Maps of the OH 79, 84, 119, and 163  μm transitions for all WISH sources can be found in Appendix. An example of compact OH emission at 84  μm from the low-mass class I YSO L 1489 is shown in Fig. 6. Despite their location at further distances than the low-mass objects, all six intermediate-mass sources show signatures of extended OH emission. The largest spatial extent is seen in the 119  μm ground state lines, which can be excited most easily. Figure 7 presents the spaxel map of the 119  μm line from AFGL 490. The absorption is strongest toward the YSO and extended over an area of ∼25″ (25 000 AU) around the central position in the direction perpendicular to the outflow. The spatial extent of the emission is comparable to the 20 000 AU by 6000 AU envelope structure discussed in Schreyer et al. (2006). The OH absorption changes into weak emission along the outflow direction. For the full sample we provide an overview whether the flux observed outside the on-source spaxel is consistent or inconsistent with the spillover factor in Table 4.

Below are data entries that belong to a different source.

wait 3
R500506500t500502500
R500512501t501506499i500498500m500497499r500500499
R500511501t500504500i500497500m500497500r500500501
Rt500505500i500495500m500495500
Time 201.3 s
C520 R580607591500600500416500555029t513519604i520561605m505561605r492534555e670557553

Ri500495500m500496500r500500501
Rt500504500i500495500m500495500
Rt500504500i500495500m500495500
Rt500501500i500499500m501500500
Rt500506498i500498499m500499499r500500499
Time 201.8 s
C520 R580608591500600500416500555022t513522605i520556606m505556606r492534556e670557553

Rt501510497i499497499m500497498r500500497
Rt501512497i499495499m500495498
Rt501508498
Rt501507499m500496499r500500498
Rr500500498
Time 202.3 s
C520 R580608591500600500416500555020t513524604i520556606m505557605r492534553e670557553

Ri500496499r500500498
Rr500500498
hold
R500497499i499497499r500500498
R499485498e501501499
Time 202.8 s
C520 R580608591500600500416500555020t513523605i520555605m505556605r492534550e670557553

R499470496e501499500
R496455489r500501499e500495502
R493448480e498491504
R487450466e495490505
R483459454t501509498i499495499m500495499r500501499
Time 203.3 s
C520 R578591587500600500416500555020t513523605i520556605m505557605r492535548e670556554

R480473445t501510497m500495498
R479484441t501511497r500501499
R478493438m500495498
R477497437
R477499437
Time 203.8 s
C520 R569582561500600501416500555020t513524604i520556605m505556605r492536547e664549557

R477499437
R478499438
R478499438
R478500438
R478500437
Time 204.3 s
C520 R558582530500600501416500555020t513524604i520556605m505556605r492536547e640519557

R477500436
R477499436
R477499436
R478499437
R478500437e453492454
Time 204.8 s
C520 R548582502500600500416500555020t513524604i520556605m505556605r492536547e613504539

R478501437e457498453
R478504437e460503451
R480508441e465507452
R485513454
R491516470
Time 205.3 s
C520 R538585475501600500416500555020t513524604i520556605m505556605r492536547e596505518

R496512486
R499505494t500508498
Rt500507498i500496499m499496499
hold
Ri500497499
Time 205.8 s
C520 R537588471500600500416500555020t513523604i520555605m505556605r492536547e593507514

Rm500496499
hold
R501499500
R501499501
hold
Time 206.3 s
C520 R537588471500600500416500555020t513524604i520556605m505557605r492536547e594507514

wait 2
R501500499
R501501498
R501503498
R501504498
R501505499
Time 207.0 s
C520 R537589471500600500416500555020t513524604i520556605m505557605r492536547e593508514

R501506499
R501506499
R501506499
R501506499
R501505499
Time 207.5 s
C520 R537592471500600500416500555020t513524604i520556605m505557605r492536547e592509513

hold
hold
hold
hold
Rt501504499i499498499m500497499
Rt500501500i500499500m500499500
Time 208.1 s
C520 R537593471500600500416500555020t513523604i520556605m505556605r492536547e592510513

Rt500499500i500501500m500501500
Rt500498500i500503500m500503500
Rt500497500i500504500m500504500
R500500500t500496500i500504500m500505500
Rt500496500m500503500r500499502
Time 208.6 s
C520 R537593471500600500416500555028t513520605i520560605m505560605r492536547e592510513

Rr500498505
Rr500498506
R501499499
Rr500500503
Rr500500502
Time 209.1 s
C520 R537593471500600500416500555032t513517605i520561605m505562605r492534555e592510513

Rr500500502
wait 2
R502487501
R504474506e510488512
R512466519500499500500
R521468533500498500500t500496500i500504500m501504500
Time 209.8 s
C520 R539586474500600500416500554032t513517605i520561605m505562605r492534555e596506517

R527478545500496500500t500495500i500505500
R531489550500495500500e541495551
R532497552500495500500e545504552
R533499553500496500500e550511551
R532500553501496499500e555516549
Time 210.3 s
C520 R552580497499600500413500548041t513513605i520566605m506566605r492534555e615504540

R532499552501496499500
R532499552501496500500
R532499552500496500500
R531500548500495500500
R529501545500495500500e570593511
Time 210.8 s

3.2. OH emission line flux ratios

Comparison of the OH 84  μm line luminosities (flux corrected for the source distance) between the different source types shows that the intermediate-mass sources in our sample have higher OH luminosities than the low-mass sources by about two orders of magnitude on average. Among the low-mass sources, the class 0 sources are on average about a factor of two more luminous in OH than the class I sources.

In earlier work (Wampfler et al. 2010), we found that the line flux ratios among the sources in the sample were relatively constant. We have therefore also calculated the 79  μm / 84  μm, 79  μm / 119  μm, 79  μm / 163  μm, 84  μm / 119  μm, 84  μm / 163  μm, and 119  μm / 163  μm line flux ratios for the extended sample, i.e. the sources in Table 1 from which emission was detected. The fluxes of doublets are added except for the 84  μm doublet, because the 84.42  μm is blended with CO(31–30). Instead we use twice the flux of the 84.60  μm component assuming that both components are of similar strength. Cases where only one doublet component was clearly detected were not considered. The results are listed in Table 5.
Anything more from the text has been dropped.